Let $\mathcal{B}$ a infinite dimensional Banach space, I understood that the weak topology in $\mathcal{B}$, is the topology generated by $\Sigma = \lbrace \varphi^{-1}(U); \varphi \in \mathcal{B}^{*} \rbrace $, where $U \subset \mathbb{F} $ is open, it is, the coarsest topology in $\mathcal{B}$ such that each element of $X^{*}$ remains a continuous function. So, denoting the weak topology by $\tau_{w}$ and the norm topology by $\tau$, we have $\tau_{w} \subset \tau$.
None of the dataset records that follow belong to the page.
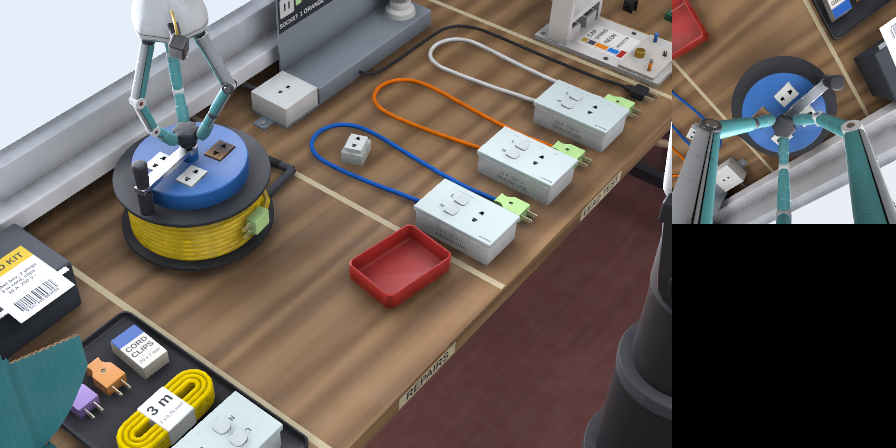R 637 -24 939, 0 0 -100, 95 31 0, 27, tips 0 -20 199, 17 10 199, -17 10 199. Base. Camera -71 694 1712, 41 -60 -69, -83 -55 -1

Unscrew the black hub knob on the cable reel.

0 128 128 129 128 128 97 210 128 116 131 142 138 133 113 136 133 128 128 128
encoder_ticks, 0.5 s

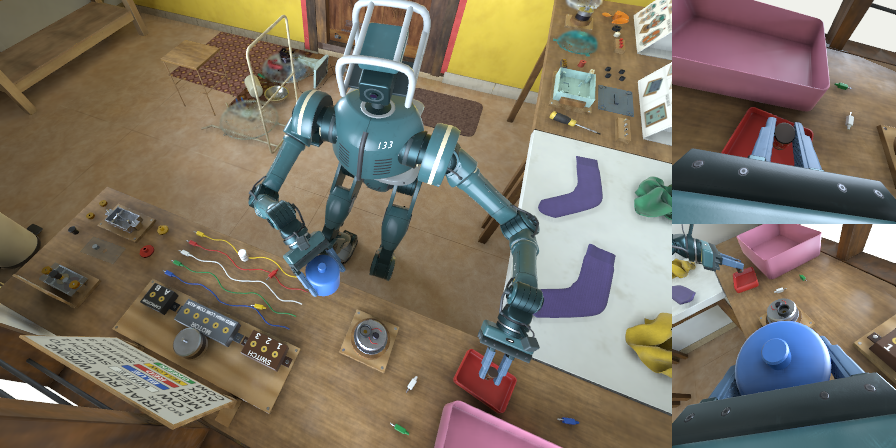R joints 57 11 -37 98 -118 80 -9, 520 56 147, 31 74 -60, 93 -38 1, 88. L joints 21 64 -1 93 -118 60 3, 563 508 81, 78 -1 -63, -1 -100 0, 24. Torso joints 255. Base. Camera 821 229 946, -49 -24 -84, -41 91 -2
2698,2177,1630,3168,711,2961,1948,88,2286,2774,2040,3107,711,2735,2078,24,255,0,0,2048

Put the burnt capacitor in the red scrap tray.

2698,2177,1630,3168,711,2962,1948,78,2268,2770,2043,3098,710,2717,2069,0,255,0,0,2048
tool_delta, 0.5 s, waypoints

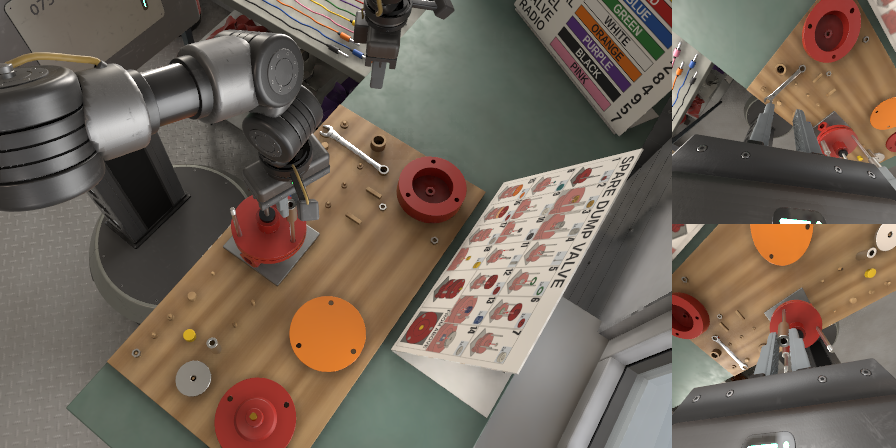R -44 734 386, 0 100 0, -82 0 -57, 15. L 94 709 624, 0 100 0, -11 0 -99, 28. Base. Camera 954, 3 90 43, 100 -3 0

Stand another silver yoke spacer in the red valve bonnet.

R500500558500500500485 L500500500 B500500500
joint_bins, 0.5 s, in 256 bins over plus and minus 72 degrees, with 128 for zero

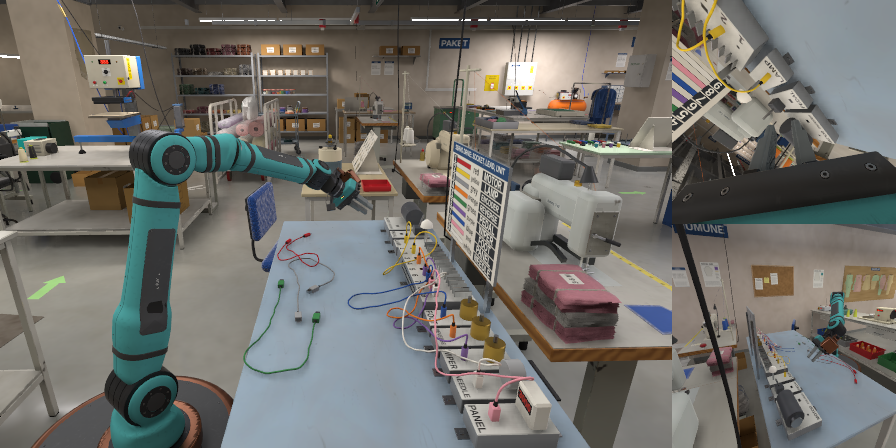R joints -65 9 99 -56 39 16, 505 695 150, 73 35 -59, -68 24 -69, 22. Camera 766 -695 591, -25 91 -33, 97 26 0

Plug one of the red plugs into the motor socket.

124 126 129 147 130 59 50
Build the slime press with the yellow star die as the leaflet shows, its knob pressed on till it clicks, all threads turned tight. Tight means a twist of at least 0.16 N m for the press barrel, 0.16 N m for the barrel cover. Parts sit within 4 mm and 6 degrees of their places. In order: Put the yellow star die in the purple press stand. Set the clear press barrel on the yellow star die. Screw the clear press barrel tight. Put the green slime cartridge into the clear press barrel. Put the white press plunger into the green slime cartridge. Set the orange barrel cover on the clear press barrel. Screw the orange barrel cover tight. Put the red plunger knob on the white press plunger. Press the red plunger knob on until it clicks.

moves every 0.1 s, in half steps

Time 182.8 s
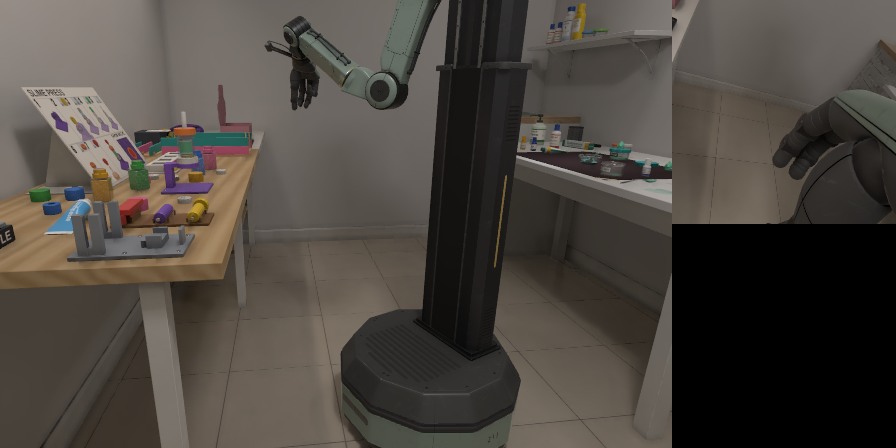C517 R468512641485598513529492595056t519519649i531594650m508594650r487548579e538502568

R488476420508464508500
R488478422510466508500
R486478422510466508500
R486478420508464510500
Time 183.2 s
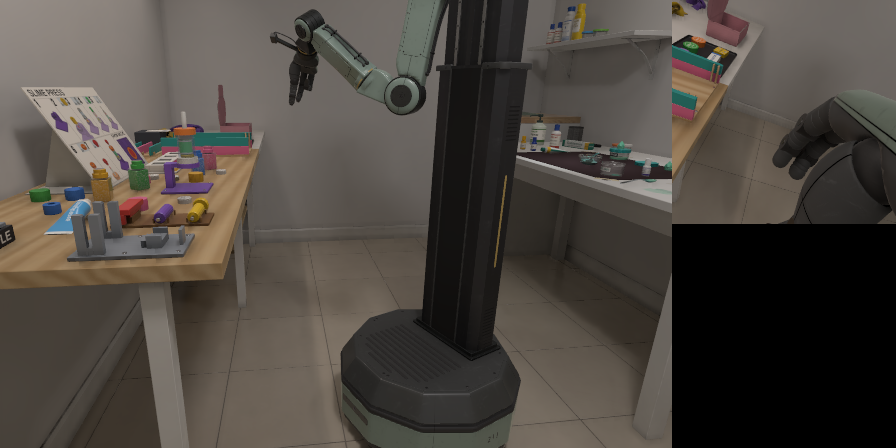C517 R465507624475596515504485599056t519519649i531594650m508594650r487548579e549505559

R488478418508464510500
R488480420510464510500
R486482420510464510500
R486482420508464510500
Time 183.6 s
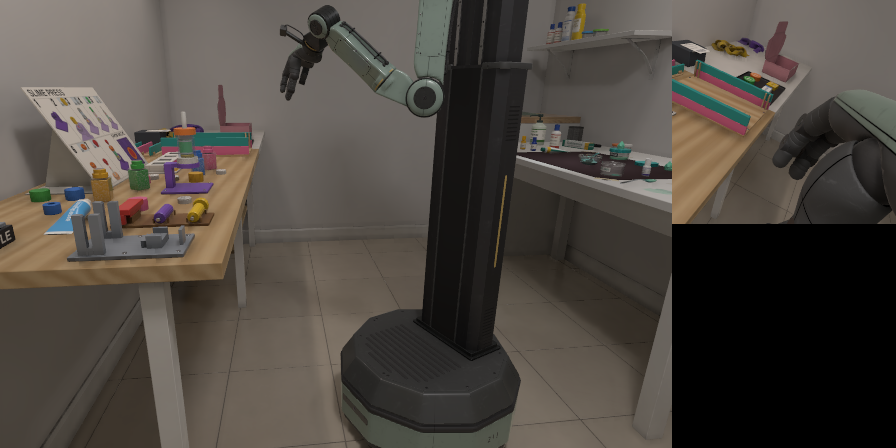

But, let $x_{0} \in $$\mathcal{B}$ and $B(x_{0}; \epsilon)$ a open ball. For all $0 \neq f \in \mathcal{B}^{*}$, $f$ is surjetive, then by the open mapping theorem, $f(B(x_{0}; \epsilon))$ is open. Thus, for each $B(x_{0}; \epsilon)$ in $(\mathcal{B}, \tau)$, we have $B(x_{0}; \epsilon) = f^{-1}((B_{\mathbb{F}}(f(x_{0}); \epsilon')$. So, should I conclude that $\tau \subset \tau_{w}$?

I'm bit confused, any help will be appreciated.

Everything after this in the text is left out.